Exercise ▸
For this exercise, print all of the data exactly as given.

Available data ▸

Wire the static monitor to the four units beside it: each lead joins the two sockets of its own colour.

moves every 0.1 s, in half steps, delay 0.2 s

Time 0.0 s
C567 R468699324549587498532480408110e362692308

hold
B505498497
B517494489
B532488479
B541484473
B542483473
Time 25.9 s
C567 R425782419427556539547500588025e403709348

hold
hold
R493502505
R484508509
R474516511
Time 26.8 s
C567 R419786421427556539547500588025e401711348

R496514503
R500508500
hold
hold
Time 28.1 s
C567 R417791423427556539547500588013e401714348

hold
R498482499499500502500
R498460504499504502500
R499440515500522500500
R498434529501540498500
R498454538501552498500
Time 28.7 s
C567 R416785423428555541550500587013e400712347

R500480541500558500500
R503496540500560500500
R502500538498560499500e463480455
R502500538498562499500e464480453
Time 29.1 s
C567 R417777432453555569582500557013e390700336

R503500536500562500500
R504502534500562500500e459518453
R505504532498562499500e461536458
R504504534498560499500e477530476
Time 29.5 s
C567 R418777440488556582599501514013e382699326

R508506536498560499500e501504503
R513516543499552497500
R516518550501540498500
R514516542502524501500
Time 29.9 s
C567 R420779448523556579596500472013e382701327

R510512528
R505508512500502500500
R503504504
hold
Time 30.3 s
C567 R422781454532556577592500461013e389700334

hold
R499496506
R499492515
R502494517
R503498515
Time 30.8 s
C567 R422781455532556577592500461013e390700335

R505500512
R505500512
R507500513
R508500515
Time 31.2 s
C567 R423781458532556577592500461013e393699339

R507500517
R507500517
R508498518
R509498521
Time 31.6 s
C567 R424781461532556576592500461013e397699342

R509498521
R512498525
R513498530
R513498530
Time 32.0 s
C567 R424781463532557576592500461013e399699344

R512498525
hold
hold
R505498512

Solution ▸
Wire the static monitor to the four units beside it: each lead joins the two sockets of its own colour.

moves every 0.1 s, in half steps, delay 0.2 s

Time 0.0 s
C567 R468699324549587498532480408110e362692308

hold
B505498497
B517494489
B532488479
B541484473
B542483473
Time 25.9 s
C567 R425782419427556539547500588025e403709348

hold
hold
R493502505
R484508509
R474516511
Time 26.8 s
C567 R419786421427556539547500588025e401711348

R496514503
R500508500
hold
hold
Time 28.1 s
C567 R417791423427556539547500588013e401714348

hold
R498482499499500502500
R498460504499504502500
R499440515500522500500
R498434529501540498500
R498454538501552498500
Time 28.7 s
C567 R416785423428555541550500587013e400712347

R500480541500558500500
R503496540500560500500
R502500538498560499500e463480455
R502500538498562499500e464480453
Time 29.1 s
C567 R417777432453555569582500557013e390700336

R503500536500562500500
R504502534500562500500e459518453
R505504532498562499500e461536458
R504504534498560499500e477530476
Time 29.5 s
C567 R418777440488556582599501514013e382699326

R508506536498560499500e501504503
R513516543499552497500
R516518550501540498500
R514516542502524501500
Time 29.9 s
C567 R420779448523556579596500472013e382701327

R510512528
R505508512500502500500
R503504504
hold
Time 30.3 s
C567 R422781454532556577592500461013e389700334

hold
R499496506
R499492515
R502494517
R503498515
Time 30.8 s
C567 R422781455532556577592500461013e390700335

R505500512
R505500512
R507500513
R508500515
Time 31.2 s
C567 R423781458532556577592500461013e393699339

R507500517
R507500517
R508498518
R509498521
Time 31.6 s
C567 R424781461532556576592500461013e397699342

R509498521
R512498525
R513498530
R513498530
Time 32.0 s
C567 R424781463532557576592500461013e399699344

R512498525
hold
hold
R505498512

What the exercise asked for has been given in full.